Personal information
- Full name: Jorge Leonardo Obregón Rojas
- Date of birth: 29 March 1997 (age 28)
- Place of birth: Puerto Tejada, Colombia
- Height: 1.82 m (6 ft 0 in)
- Position: Forward

Team information
- Current team: Águilas Doradas
- Number: 99

Youth career
- Boca Juniors de Cali
- Santa Fe

Senior career*
- Years: Team / Apps / (Gls)
- 2015–2019: Santa Fe / 10 / (0)
- 2016: → Llaneros (loan) / 26 / (9)
- 2018: → Real Cartagena (loan) / 35 / (10)
- 2019: → Jaguares de Córdoba (loan) / 12 / (0)
- 2019: Deportivo Municipal / 14 / (2)
- 2020–2021: Varaždin / 45 / (10)
- 2021–2024: Rijeka / 84 / (14)
- 2024–2025: Johor Darul Ta'zim / 22 / (7)
- 2025–: Águilas Doradas / 14 / (3)

International career
- 2017: Colombia U20 / 8 / (1)

= Jorge Obregón =

Colombian professional footballer (born 1997)

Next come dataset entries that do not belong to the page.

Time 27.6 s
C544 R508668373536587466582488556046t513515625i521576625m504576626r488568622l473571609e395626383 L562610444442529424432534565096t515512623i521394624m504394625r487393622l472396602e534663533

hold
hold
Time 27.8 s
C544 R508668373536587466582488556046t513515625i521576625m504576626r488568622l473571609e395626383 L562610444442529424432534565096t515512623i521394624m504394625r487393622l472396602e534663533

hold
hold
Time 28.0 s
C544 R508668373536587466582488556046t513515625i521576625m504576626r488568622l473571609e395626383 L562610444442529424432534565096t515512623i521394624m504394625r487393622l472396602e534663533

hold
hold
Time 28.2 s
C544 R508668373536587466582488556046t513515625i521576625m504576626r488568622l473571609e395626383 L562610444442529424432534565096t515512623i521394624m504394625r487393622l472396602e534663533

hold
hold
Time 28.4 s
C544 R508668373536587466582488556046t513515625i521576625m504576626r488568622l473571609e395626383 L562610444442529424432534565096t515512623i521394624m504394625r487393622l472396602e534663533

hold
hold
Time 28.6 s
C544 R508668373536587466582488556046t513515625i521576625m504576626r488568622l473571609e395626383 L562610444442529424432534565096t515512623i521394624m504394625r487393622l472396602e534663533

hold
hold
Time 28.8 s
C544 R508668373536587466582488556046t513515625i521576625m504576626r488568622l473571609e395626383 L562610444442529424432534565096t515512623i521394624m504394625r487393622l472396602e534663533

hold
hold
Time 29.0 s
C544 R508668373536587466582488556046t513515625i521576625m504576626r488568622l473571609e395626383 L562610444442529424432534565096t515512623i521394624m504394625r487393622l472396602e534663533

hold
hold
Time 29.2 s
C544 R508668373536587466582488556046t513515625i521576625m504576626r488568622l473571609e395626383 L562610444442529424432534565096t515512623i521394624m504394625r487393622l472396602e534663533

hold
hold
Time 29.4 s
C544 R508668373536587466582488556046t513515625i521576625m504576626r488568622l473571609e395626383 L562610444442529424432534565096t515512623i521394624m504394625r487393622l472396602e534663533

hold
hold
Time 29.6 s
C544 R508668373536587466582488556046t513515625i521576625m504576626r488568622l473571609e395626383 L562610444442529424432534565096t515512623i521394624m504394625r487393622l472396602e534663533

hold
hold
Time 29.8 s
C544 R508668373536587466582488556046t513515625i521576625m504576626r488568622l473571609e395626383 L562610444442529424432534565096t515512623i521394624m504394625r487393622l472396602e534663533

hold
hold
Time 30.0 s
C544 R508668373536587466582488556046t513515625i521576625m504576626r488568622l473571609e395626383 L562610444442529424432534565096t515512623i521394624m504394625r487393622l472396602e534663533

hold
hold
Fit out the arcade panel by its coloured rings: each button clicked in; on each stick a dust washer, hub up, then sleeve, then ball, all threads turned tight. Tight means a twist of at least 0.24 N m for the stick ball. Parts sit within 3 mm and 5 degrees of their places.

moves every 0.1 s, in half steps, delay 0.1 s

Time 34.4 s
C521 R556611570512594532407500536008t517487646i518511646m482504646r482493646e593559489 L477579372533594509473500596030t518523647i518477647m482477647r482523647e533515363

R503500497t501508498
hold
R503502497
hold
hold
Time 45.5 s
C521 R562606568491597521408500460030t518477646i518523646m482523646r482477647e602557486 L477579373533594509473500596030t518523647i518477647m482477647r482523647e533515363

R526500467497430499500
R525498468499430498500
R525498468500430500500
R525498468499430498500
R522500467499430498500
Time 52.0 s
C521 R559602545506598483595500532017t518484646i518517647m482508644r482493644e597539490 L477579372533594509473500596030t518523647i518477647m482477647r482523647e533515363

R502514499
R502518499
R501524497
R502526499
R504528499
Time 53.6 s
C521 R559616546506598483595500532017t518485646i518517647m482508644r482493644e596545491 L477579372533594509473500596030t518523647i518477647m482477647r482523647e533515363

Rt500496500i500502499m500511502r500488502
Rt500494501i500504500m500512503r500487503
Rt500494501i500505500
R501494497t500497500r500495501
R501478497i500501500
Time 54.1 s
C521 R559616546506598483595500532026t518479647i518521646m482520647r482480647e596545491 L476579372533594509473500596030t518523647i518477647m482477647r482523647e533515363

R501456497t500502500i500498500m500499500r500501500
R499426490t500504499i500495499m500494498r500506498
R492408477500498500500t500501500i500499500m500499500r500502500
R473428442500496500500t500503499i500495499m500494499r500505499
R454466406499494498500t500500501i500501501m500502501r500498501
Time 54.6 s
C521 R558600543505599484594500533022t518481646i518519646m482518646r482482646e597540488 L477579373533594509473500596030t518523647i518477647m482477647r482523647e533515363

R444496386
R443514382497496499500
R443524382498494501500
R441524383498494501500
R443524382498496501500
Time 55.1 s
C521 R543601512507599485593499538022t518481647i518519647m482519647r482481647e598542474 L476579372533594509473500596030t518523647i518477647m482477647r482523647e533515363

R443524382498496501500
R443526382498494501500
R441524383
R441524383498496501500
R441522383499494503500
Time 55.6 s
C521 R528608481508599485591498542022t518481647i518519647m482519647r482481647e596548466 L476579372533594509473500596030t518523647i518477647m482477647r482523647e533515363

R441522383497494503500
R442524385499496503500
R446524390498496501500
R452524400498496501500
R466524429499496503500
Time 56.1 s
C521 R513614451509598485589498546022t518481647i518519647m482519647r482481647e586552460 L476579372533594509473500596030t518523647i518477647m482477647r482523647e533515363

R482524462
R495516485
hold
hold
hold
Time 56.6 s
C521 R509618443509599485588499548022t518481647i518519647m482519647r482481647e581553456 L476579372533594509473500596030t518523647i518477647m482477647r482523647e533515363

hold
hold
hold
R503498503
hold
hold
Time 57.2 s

Jorge Leonardo Obregón Rojas (born 29 March 1997) is a Colombian professional footballer who plays as a forward for Águilas Doradas.

== Club career ==

===Santa Fe===
Obregón was promoted to Santa Fe senior squad in 2015. He make his professional career debut on 1 November coming on as a substitution in the 88th minute against Envigado.

Obregón returned from his Llaneros loan on 11 February 2017 and stayed with Santa Fe for the 2017 season.

==== Llaneros (loan) ====
In January 2016, Obregón was sent on loan to Colombian second division side Llaneros. He make his debut on 14 February 2016 against Barranquilla. On 15 October 2016, Obregón scored his first professional career goal by scoring a brace in a 4–3 league win over Deportivo Pereira.

==== Real Cartagena (loan) ====
In January 2018, Obregón was loaned to Real Cartagena for the 2018 Categoría Primera B season.

Jaguares de Córdoba (loan)

In January 2019, Obregón was loaned out to Jaguares de Córdoba for the 2019 Categoría Primera A season.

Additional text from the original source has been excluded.